不论是似嗔还羞的眼波,窈窕纤细的体态,袅娜娉婷的步伐,都如歌似画,赏心悦目。
果然貌美,奇货可居。
大家看到谢娡,心都漏跳了一拍,杨氏却是惊多过喜,手里茶碗险些跌碎。
这个小姑娘的眉眼……
前院男人也进入正题,男方要主动,方如远作为媒人和母方代表,献上雁礼。
谢逊到此时一颗心才算落地,这亲事虽是自己舍出老脸强求的,可定王府诚意很足,亲自上门,大冬天还送来两只活雁。
谢逊看沐若松也是越看越满意。
就算他不能做世孙,一个嫡长孙在家族的地位很高,前程是有保证的。且女儿兜兜转转还是订给他,也算冥冥之中自有天意。谢逊再想到定王尊重嫡妻的家风,想来爱女不会受委屈。就算受委屈,也比入宫强,他实在不愿再看到姐妹共侍争宠的惨事发生。
所以不论从利益上,还是考虑女儿的幸福,这都是最好的结果。
唯一麻烦是,这亲事会惹恼楚王。
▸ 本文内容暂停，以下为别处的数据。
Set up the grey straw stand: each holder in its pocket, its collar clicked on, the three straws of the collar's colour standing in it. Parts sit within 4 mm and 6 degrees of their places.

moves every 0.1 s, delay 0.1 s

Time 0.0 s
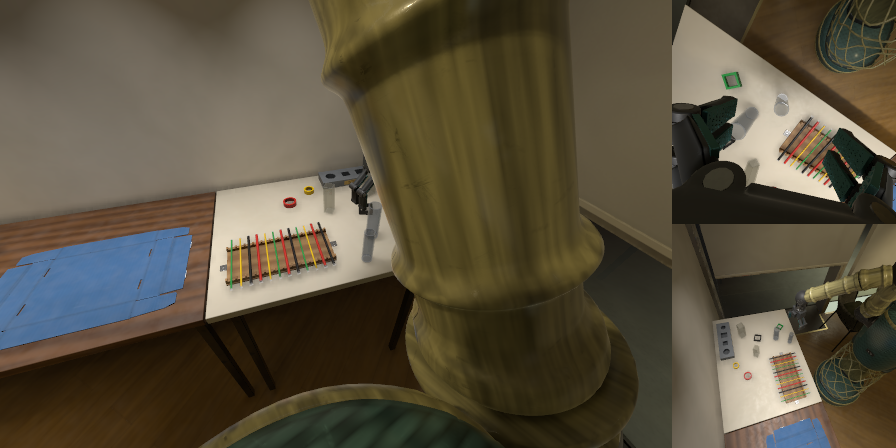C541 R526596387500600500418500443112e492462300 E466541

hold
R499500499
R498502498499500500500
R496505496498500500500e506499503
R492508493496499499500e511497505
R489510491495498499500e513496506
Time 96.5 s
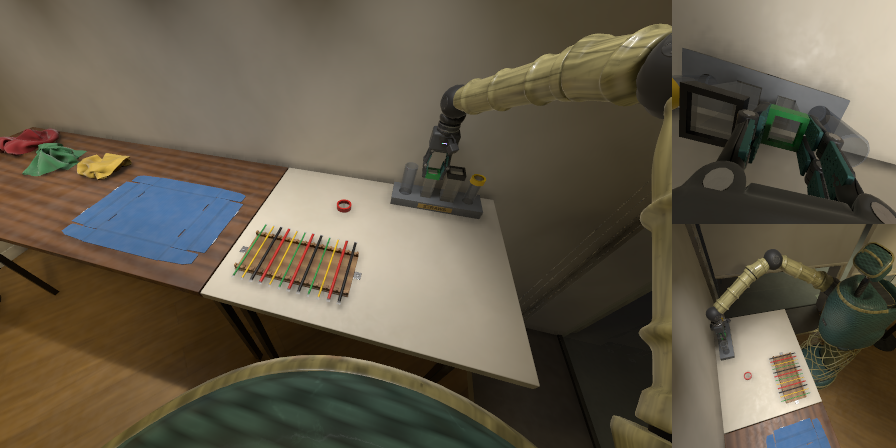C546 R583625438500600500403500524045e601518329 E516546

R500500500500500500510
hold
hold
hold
虽然谢逊现在还没猜到原因,一个下属,就算再信重,也没有拘着下属不让成婚的上司啊。
因沐若松长得快,高高壮壮,又在西山大营摸爬滚打晒的黑糙,英气硬朗,根本无法和男宠一流联系到一起。偶有风言风语都被斥为无稽之谈——楚王有病啊弄个五大三粗的老爷们暖床,他要什么美人没有?乐恕优雅漂亮不说,就是乐镜那神医也长得秀美沉静啊。
所以给谢逊一百个脑子,他也想不到定王是要借这场送上门的婚事,让孙儿摆脱楚王。
双方各怀心思,却殊途同归,一拍即合。
谢逊请的媒人唐郁洲赶紧接下纳吉雁礼,送上女方回礼,真正定下了亲事。
“不……”沐若松的拒绝,被定王捏着他后颈的穴位掐住了。自古婚姻乃“父母之命,媒妁之言”,没人会问当事人沐若松和谢娡的意愿——他们的想法在这场婚姻中,是最不重要的。
……
沐若松面色灰败,目中唯有绝望,他拼命挣扎,却被两个叔父下死力钳制,动弹不得。气得定王想直接掐死这个不争气的孩子。
谢逊哪有看不出沐若松不乐意的,可他只能当没看见,告诉自己这是年轻人面嫩……至于女儿嫁过去……他相信女儿会被人喜欢,就算一直不喜欢,也好过送去静业寺,才叫希望全无。
长辈心照不宣,商定婚事流程……本来事情谈到这里,应该没什么波折了。
但是!
大幸朝风气开放,男女大防没那么变态,虽不能当众嘴对嘴……可在人前牵牵手啊,“人约黄昏后”是经常发生的。七夕,上元灯节等节日,就常有已婚或有婚约的男女见面,手牵手逛街的。有家人陪同,所以不用担心男女在婚前做不合适的事。